Whoops.
“Yeah, Dad, sorry. Anyway, enough about the farm. Are you going to the rec center tonight?” Dad usually goes to the veterans’ rec center on Friday nights to meet up with his buddies and play games.
“Nah, not tonight. I’ve got other stuff to do.”
“Oh? Whatcha doing?”
Dad lists a few chores and an episode of something on TV he wants to watch, but he says it all in that hemming-and-hawing way that lets me know he’s lying. Well, maybe not lying to me, but lying to himself. He does have all those things to do, but he’s using them as an excuse not to get out of the trailer.
“Those things can all wait. You should go play pickleball. You need to get out more.”
“Don’t worry about me. I’ll be fine.”
Dad makes an excuse to go, and worry gnaws at me. His meds have been effective lately, but when his mental health declines, Dad doesn’t leave the trailer much.
That’s the worst part about being on my trip. I have to remind myself that my dad is a grown man with resources, medication, and friends. I just hope all that’s enough.
I hang up with Dad and get ready for bed. All the while my thoughts keep drifting back to Alex.
I haven’t been with a guy in almost a year. That must be why I find myself reaching for my vibrator once I’m under the cover. This whole van trip has been a bit of a sexual awakening for me–not because I’ve been bringing home men, but because, for the first time, I’m not living under the same roof with my dad.
I still have to be quiet because Vaniel’s walls arenotsoundproof. In other places, I don’t need my fellow vanlifers listening in. Here, I don’t want Ethan and Lia or whoever else might be wandering around overhearing me when they walk between their cabin and the big house.
It’s not until after I turn out the lights and get myself off thinking about mountain men in flannel that I realize I didn’t ask Alex to Sunday dinner. Ethel hasn’t asked about it, but I get the feeling that she’s lonely during the day. She’s always so glad to see me when I bike up the driveway.
Saturday morning, when Alex drops off the milk, I walk him back out to his truck. “Hey, you should come to dinner on Sunday night.”
Alex looks at me out of the corner of his eye. “Sunday night dinner again?”
“Yeah. It was so good last week. Ethel’s going to make fresh bread tomorrow and says she got a batch of asparagus from one of the neighbors. Did you know it takes two or three years to harvest the first crop of asparagus? And they grow right out of the ground like this?” I demonstrate with my hand and a finger.
Alex doesn’t respond to my asparagus rambling, but I can practically hear the gears turning in his head. Just before he gets to his truck, he whistles for Trixie, who comes sprinting out of the sheep palace. “I’ve still got Kit with me, and I work late sometimes on Sunday.”
“Bring Kit,” I say, hoping Ethel won’t mind.
Alex opens the door to his truck, shaking his head. “Some other time.”

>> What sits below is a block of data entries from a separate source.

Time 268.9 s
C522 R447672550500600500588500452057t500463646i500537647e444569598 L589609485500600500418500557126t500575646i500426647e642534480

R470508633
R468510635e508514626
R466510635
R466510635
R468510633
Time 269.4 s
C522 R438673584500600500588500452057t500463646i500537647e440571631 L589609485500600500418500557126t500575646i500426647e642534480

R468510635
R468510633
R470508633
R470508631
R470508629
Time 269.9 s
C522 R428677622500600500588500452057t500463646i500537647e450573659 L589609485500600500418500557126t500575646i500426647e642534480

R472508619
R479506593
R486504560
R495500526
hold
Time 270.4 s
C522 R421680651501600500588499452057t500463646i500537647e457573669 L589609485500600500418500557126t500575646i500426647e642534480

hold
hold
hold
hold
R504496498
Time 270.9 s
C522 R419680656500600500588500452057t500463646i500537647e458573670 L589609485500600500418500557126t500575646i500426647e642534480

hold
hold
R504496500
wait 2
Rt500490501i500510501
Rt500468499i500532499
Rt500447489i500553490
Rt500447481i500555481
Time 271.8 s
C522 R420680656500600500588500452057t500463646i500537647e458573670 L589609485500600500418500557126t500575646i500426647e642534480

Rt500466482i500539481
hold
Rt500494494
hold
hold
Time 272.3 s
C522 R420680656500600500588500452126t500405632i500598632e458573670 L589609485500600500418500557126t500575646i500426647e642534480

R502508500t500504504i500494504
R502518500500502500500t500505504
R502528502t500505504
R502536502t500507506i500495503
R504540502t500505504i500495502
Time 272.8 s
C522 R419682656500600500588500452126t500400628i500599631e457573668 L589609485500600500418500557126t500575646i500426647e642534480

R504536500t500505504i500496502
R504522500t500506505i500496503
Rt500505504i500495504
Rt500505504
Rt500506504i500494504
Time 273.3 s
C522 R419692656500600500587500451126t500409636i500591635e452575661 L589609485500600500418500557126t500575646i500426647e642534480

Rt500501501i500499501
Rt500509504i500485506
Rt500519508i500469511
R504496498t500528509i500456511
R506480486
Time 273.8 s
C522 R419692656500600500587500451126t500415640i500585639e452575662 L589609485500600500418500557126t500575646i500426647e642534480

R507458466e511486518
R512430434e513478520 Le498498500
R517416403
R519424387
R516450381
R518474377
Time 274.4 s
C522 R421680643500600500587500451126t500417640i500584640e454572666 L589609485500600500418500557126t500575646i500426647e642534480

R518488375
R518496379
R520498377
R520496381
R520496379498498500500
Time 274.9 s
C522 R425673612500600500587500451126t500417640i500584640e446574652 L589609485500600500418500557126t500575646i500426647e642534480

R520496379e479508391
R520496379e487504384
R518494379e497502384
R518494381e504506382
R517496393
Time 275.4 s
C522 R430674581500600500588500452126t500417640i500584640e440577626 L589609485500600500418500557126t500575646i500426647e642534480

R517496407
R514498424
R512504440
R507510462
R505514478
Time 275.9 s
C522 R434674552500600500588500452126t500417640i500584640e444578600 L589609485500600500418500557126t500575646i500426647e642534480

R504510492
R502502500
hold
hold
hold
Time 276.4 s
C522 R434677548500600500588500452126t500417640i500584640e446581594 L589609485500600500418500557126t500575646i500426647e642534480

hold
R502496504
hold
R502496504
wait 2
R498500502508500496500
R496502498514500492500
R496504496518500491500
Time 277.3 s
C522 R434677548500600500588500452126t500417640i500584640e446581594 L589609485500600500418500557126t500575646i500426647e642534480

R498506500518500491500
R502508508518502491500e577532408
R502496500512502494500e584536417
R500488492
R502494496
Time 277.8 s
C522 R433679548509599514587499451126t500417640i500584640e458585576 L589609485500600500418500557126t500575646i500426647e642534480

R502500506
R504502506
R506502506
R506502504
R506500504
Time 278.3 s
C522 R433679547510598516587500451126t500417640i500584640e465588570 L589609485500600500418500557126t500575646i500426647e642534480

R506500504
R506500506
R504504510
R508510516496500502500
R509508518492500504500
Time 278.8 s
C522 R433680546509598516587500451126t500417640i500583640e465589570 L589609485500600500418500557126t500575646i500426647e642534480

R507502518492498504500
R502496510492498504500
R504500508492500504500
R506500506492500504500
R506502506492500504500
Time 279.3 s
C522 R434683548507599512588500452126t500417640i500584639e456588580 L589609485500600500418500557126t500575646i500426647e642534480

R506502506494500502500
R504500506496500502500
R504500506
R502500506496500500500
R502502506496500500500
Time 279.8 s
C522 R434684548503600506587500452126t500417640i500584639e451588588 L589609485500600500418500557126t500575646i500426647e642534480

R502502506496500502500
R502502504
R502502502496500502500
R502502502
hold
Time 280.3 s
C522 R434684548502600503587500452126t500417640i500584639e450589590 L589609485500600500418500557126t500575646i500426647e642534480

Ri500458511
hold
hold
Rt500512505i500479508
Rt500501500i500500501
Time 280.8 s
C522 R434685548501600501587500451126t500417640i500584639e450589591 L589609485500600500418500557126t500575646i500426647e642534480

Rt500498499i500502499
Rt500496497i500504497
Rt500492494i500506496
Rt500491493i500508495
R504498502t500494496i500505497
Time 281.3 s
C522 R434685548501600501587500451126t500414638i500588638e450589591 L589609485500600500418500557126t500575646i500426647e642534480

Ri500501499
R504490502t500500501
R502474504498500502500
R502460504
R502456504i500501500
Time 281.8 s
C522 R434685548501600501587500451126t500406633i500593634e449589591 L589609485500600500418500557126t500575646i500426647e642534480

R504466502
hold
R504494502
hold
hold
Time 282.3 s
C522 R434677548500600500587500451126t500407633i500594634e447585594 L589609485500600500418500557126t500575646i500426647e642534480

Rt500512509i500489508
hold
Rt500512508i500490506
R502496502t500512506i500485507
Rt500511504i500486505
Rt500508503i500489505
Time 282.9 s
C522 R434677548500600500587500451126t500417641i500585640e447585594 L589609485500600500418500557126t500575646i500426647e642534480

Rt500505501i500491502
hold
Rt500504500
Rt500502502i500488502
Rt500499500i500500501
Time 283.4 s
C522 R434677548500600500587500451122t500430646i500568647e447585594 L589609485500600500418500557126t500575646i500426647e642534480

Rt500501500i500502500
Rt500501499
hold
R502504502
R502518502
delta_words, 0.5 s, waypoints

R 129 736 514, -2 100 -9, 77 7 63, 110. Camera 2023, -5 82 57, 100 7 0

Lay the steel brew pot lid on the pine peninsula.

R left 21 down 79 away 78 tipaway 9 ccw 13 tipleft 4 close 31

“Fine,” I grumble. “See ya Monday.”
But I see Alex a few hours later. Usually, he sends someone else over to Bedd Fellows to pick up the ice chest for the milk to be refilled. The first time he sent Kit, who lingered for an hour talking to people until Ethan kicked him out for eating too many strawberries. From then on, Alex sent Perry or Jesús, but today he comes himself.
We’re alone out here. We all helped the vendors pack up, and then Colleen took the money inside. Ethan and Lia are out in the field cleaning up. I’ve been stacking buckets at my table.
I sold the last milk bottle in the early afternoon, and I’d just been thinking that Alex should bring more in the morning, and that gives me an idea. I’m not sure this is a good idea—getting involved more with the Bedd family—but I go with it anyway. I’m leaving at the end of the summer, how bad could it get? It wouldn’t be like Oscar and I and our teenaged angst.
“Hey, Alex.”
He raises a brow at me.
“Do you have another ice chest?”
He lifts it up by one handle now that he’s emptied it of ice. “This big?”
“Yeah.”
He nods.
“Fill it and bring it tomorrow. I bet I can sell it all.”